Again, this calls into question whether senior leadership is paying lip service to CISOs to implement an enterprise-wide zero trust strategy. Afterall, a lack of in-house expertise and adequate budget are both largely within an organization’s control through funding for resources, tools, and training.
So, if a gap exists at the top, help your senior leadership and board make the critical linkage between zero trust and strong corporate governance. An ever-intensifying threat landscape means senior leadership teams and boards have a duty of care to make the right investments and provide the strategic guidance and oversight to help keep the organization and its stakeholders safe. As further motivation to make this strategic link to zero trust, federal agencies are continuing efforts to hasten breach disclosures and hold executives liable for security and data privacy incidents.
Beyond that, it is about sourcing and retaining top tech talent which speaks to the need to build and maintain an inclusive company culture with continuous training and development opportunities for technical teams. Ensuring security teams are inclusive of neurodiverse talent, for example, is important for encouraging the diverse ways of thinking needed to spot and curtail novel AI-powered attack strategies.
What advice would you offer CISOs currently facing challenges in implementing zero-trust frameworks and improving their organization’s cybersecurity posture?
At the outset of the zero trust journey, it can all seem a little daunting – where to start, what to prioritize, which vendor solutions to select, and so on. Identities are usually the largest risk area for an organization, followed by devices, so start there.
Then there is the zero trust encryption paradox. PKI and cryptography are critical components of a zero trust strategy, yet the associated proliferation of certificates may inadvertently add cyber risk. To resolve this paradox, critical early steps on any organization’s zero trust journey are to identify and inventory all cryptographic assets, followed by establishing clear ownership.
Also, CISA’s Zero Trust Maturity Model 2.0 and the recently released NIST Cybersecurity Framework 2.0 both provide useful guidance to navigate an organization’s zero trust journey.

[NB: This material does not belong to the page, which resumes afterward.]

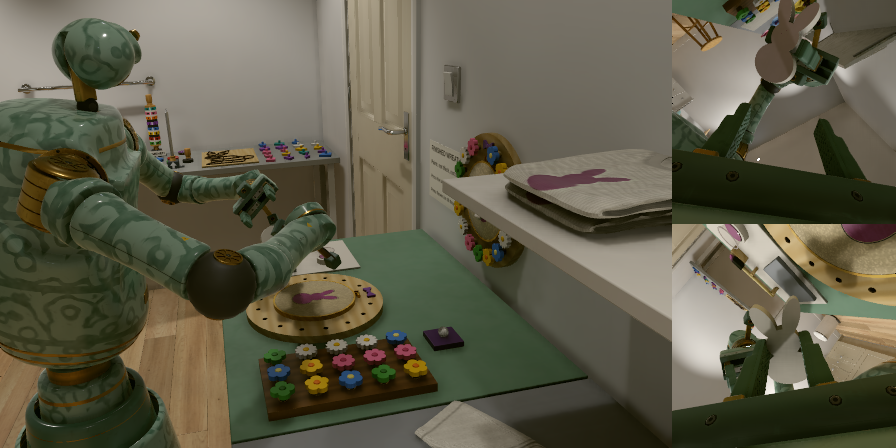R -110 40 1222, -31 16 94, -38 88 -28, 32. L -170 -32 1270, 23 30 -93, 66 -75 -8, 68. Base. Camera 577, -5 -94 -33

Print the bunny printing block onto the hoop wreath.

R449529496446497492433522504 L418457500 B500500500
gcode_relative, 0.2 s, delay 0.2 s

Looking ahead, what trends do you foresee in adopting and evolving zero-trust strategies? How might the landscape of cybersecurity change in the next few years?

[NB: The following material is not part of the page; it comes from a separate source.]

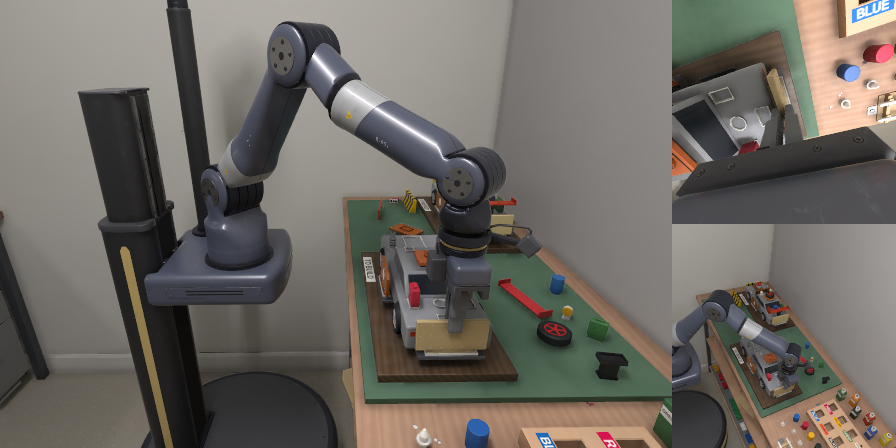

With Gen AI advancements we are heading into to a new era of fraud and cyberattacks requiring the cyber defenses of tomorrow to be AI-powered to combat both the scale and speed of attacks.
I also expect to see continued diversity in the type of targets. The explosive growth of ransomware over the past few years highlighted that literally any organization can become a high value target from water treatment to ride sharing to hotels and beyond. And this means that organizations of all shapes and sizes need to get serious about zero trust.
Finally, identity – user and machine – is the lynchpin of zero trust. So, getting digital identity right is critical to global security, stability, and prosperity. Currently, there are very different approaches around the globe from the EU’s pro-regulatory stance with Digital Identity regulation and AI Act to a more pro-innovation approach being led by big tech companies in the US. How this plays out will shape the future of zero trust and cybersecurity for generations to come.